I’ve felt this longing since I was a boy. I remember the moment it took hold. My music teacher had introduced us to the haunting, soul-deep compositions of Edvard Grieg. As the first notes of Morning played, I was no longer in the classroom. I was somewhere else—somewhere vast and wild, where mist clung to mountains and fjords cut deep into the earth like ancient wounds of beauty. I was ten years old, but I felt something I couldn't name: a kind of homesickness for a country I had never seen.

Later I would learn the German word Fernweh—a deep longing for a faraway place, especially one you’ve never been. That word has stayed with me because it captures something I’ve never quite shaken. Even now, when I hear Grieg’s Peer Gynt Suite, something stirs. I feel the tug of mountains I’ve never climbed, forests I’ve never wandered, and air I’ve never breathed but somehow know in my bones. It’s as though that music opened a door in me, revealing a home I’ve yet to find.

Strangely, this ache is not unique. It’s deeply personal, yes—but universally human. We are creatures of longing.

I often wonder—if I moved to Scandinavia, would I still feel the same ache? Or would I miss the rugged coastline of Scotland, the wild Atlantic winds, the place I’ve called home for decades?

Perhaps the truth is that we belong to that redesigned society we pondered on in the previous blog. Maybe Fernweh is a reminder that we have roots scattered across the earth, planted by stories, by melodies, by memories passed down or inherited in ways we can’t explain. My own surname is Celtic, with threads tied to the old Norse. Who’s to say that somewhere deep in the psyche, those ancestral echoes aren’t still at work?

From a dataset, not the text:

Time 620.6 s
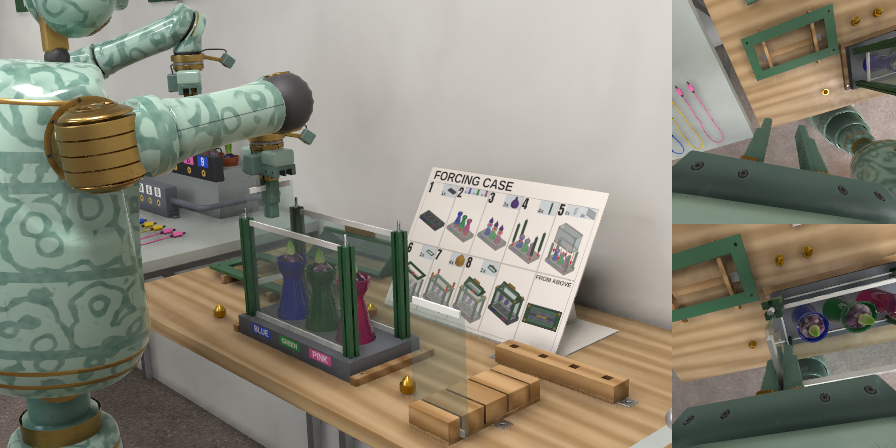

And maybe that’s where the spiritual meets the personal. Could it be that this longing—whether for gardens or fjords, tropics or tundra—isn’t about geography at all? Maybe it’s a longing for the world as it was meant to be. Maybe it’s the soul’s way of remembering Eden.

My friends and I often discuss God’s future plans. Will the faithful go to heaven or remain on earth? Could Paradise be somewhere not yet revealed? I don’t claim to know. But one thing I do believe: in that place, wherever it is, we won’t feel homesick.

Because home, in its truest sense, isn’t just a place. It’s the fulfilment of every yearning we’ve ever had. It’s the sound of Grieg’s mountains, the scent of a grandmother’s garden, the quiet joy of planting something beautiful in the soil. It’s the world made whole again.